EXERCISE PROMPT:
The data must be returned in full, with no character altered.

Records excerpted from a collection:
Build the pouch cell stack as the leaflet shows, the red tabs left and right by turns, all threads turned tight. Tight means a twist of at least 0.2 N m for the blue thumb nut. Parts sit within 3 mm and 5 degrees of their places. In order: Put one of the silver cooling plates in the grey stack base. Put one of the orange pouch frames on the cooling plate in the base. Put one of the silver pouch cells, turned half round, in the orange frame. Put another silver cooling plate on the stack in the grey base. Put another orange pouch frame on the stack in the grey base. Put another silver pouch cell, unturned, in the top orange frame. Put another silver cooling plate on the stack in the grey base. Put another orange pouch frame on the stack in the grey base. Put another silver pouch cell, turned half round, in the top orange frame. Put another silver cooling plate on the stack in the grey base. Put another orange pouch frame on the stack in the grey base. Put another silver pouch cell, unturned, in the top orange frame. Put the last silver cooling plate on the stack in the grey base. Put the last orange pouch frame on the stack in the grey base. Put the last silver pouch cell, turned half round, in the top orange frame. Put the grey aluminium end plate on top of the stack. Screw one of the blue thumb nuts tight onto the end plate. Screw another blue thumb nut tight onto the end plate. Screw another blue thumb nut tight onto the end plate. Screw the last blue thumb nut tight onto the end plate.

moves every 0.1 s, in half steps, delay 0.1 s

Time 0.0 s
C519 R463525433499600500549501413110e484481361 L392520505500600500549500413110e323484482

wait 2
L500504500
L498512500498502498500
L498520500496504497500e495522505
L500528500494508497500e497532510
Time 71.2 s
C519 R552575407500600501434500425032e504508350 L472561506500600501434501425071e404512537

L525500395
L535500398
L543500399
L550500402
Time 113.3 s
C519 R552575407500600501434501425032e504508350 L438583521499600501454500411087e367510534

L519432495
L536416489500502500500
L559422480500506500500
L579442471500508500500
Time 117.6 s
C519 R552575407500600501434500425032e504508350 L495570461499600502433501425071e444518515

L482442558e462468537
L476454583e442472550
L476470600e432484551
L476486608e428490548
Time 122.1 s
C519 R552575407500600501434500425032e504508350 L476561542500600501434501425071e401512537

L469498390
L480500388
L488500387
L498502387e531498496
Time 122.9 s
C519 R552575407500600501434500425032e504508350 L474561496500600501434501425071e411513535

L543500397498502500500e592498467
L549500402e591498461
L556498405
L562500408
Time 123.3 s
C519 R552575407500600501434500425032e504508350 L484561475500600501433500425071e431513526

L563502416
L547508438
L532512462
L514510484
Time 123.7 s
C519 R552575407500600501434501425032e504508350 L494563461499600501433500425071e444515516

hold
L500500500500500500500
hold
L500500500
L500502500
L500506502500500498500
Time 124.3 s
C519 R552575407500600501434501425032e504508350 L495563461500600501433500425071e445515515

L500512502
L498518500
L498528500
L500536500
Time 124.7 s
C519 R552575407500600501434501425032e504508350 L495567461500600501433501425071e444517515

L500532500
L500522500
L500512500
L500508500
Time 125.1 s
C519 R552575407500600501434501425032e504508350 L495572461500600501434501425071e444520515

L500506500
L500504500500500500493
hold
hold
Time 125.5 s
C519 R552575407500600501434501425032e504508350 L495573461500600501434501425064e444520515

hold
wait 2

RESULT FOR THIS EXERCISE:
Build the pouch cell stack as the leaflet shows, the red tabs left and right by turns, all threads turned tight. Tight means a twist of at least 0.2 N m for the blue thumb nut. Parts sit within 3 mm and 5 degrees of their places. In order: Put one of the silver cooling plates in the grey stack base. Put one of the orange pouch frames on the cooling plate in the base. Put one of the silver pouch cells, turned half round, in the orange frame. Put another silver cooling plate on the stack in the grey base. Put another orange pouch frame on the stack in the grey base. Put another silver pouch cell, unturned, in the top orange frame. Put another silver cooling plate on the stack in the grey base. Put another orange pouch frame on the stack in the grey base. Put another silver pouch cell, turned half round, in the top orange frame. Put another silver cooling plate on the stack in the grey base. Put another orange pouch frame on the stack in the grey base. Put another silver pouch cell, unturned, in the top orange frame. Put the last silver cooling plate on the stack in the grey base. Put the last orange pouch frame on the stack in the grey base. Put the last silver pouch cell, turned half round, in the top orange frame. Put the grey aluminium end plate on top of the stack. Screw one of the blue thumb nuts tight onto the end plate. Screw another blue thumb nut tight onto the end plate. Screw another blue thumb nut tight onto the end plate. Screw the last blue thumb nut tight onto the end plate.

moves every 0.1 s, in half steps, delay 0.1 s

Time 0.0 s
C519 R463525433499600500549501413110e484481361 L392520505500600500549500413110e323484482

wait 2
L500504500
L498512500498502498500
L498520500496504497500e495522505
L500528500494508497500e497532510
Time 71.2 s
C519 R552575407500600501434500425032e504508350 L472561506500600501434501425071e404512537

L525500395
L535500398
L543500399
L550500402
Time 113.3 s
C519 R552575407500600501434501425032e504508350 L438583521499600501454500411087e367510534

L519432495
L536416489500502500500
L559422480500506500500
L579442471500508500500
Time 117.6 s
C519 R552575407500600501434500425032e504508350 L495570461499600502433501425071e444518515

L482442558e462468537
L476454583e442472550
L476470600e432484551
L476486608e428490548
Time 122.1 s
C519 R552575407500600501434500425032e504508350 L476561542500600501434501425071e401512537

L469498390
L480500388
L488500387
L498502387e531498496
Time 122.9 s
C519 R552575407500600501434500425032e504508350 L474561496500600501434501425071e411513535

L543500397498502500500e592498467
L549500402e591498461
L556498405
L562500408
Time 123.3 s
C519 R552575407500600501434500425032e504508350 L484561475500600501433500425071e431513526

L563502416
L547508438
L532512462
L514510484
Time 123.7 s
C519 R552575407500600501434501425032e504508350 L494563461499600501433500425071e444515516

hold
L500500500500500500500
hold
L500500500
L500502500
L500506502500500498500
Time 124.3 s
C519 R552575407500600501434501425032e504508350 L495563461500600501433500425071e445515515

L500512502
L498518500
L498528500
L500536500
Time 124.7 s
C519 R552575407500600501434501425032e504508350 L495567461500600501433501425071e444517515

L500532500
L500522500
L500512500
L500508500
Time 125.1 s
C519 R552575407500600501434501425032e504508350 L495572461500600501434501425071e444520515

L500506500
L500504500500500500493
hold
hold
Time 125.5 s
C519 R552575407500600501434501425032e504508350 L495573461500600501434501425064e444520515

hold
wait 2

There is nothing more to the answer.